Configuration of NAT Reflection to access external domain not working
-
With NAT reflection traffic goes through pfSense, but it needs to go to the WAN IP since that is what is being NATted. If you're sending traffic to the LAN IP of pfSense NAT won't happen there if the NAT rule is on the WAN.
-
It actually doesn't go through the firewall to WAN and back. It is redirected on the interface the connection is established into.
You will probably need to post screenshots.
-
By "through pfSense" I meant a NAT connection touches pfSense. Split DNS would be when the hostname resolves to an internal IP and the connection goes direct to the LAN IP of the server and doesn't touch pfSense. Split DNS should not be necessary if NAT reflection is set up correctly...?
-
@derelict What pages would you like to see? Port Forwards, Firewall Rules, Advanced System Settings? Something else?
-
Port forwards and NAT reflection settings probably.
-
-
Did you get the webgui off of 80/443?
-
Yep. It's on 8443 now.
-
And the WebGUI http to https redirect is disabled?
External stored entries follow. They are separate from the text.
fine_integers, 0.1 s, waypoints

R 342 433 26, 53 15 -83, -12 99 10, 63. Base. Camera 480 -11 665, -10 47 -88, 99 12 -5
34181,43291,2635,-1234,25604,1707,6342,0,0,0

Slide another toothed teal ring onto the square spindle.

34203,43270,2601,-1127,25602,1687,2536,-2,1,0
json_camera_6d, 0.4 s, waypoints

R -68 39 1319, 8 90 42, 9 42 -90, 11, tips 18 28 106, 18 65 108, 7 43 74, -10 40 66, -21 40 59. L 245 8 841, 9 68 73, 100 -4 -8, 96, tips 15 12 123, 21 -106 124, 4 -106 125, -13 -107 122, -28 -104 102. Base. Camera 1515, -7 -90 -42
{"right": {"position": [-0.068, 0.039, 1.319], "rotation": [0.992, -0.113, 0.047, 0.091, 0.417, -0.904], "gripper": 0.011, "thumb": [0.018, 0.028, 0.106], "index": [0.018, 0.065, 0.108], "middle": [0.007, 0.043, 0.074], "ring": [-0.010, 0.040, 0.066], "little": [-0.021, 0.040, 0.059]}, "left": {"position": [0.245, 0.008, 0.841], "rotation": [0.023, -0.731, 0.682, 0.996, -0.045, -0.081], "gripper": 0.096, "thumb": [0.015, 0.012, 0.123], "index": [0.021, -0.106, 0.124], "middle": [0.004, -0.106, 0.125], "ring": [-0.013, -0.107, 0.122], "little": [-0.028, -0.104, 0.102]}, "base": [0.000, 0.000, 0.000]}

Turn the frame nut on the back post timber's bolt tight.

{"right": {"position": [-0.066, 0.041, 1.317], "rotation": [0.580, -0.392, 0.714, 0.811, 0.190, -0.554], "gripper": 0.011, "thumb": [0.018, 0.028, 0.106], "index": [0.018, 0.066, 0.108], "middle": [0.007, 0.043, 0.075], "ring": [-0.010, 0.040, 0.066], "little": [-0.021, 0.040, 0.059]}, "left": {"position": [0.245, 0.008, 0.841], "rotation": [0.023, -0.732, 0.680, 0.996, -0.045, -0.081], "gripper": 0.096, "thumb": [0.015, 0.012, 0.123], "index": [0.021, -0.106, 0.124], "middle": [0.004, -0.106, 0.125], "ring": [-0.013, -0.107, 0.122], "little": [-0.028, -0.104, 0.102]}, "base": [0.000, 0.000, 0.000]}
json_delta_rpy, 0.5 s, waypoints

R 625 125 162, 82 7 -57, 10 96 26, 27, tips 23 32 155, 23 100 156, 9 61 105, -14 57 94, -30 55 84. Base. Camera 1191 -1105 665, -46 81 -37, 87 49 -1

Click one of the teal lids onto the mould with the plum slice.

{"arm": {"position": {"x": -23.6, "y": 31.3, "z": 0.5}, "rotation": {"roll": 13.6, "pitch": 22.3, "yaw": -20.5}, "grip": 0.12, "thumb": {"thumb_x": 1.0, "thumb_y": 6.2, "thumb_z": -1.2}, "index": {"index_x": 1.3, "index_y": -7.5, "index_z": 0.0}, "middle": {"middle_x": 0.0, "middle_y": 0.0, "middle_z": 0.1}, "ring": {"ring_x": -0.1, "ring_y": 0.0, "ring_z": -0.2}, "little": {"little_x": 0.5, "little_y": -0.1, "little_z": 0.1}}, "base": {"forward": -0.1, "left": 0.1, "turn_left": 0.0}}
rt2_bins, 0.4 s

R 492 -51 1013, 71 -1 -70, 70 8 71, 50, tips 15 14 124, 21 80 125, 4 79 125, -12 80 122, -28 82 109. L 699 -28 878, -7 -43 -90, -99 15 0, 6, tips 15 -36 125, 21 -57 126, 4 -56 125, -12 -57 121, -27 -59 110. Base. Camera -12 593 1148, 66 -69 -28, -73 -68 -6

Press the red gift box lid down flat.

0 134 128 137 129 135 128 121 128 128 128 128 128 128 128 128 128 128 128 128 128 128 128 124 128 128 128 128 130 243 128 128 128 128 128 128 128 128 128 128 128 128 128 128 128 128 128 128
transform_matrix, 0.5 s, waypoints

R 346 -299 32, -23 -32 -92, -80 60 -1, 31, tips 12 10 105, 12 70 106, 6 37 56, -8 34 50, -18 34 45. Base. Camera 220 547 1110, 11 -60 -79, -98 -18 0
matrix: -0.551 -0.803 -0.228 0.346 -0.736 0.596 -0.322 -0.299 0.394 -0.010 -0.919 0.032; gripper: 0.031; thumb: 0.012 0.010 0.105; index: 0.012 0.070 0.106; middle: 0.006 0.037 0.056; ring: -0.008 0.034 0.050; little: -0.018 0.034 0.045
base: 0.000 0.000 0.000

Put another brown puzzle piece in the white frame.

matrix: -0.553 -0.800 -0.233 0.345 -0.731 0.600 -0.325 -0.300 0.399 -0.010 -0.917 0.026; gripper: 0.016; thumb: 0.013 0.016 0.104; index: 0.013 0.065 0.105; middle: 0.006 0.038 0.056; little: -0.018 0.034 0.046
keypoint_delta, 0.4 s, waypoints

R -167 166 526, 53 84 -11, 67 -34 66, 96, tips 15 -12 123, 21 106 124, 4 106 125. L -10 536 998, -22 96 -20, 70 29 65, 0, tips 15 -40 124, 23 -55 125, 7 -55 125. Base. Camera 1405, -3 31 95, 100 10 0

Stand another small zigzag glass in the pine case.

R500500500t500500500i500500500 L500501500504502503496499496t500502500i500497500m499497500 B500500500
Port forwards coming into WAN override that but not for NAT-reflected connections.
Split DNS is a more elegant solution to this problem.
-
+1 split DNS
-
@derelict said in Configuration of NAT Reflection to access external domain not working:
And the WebGUI http to https redirect is disabled? Port forwards coming into WAN override that but not for NAT-reflected connections.
Split DNS is a more elegant solution to this problem.
If this is what you're talking about, then no. I can change it. Let me know. I don't know that it'll have an impact since I'm only listening on 80 when I'm attempting to renew Let's Encrypt certs.
Did you see my second post about my Split DNS configuration? TTS for Google Home doesn't work when it is configured that way.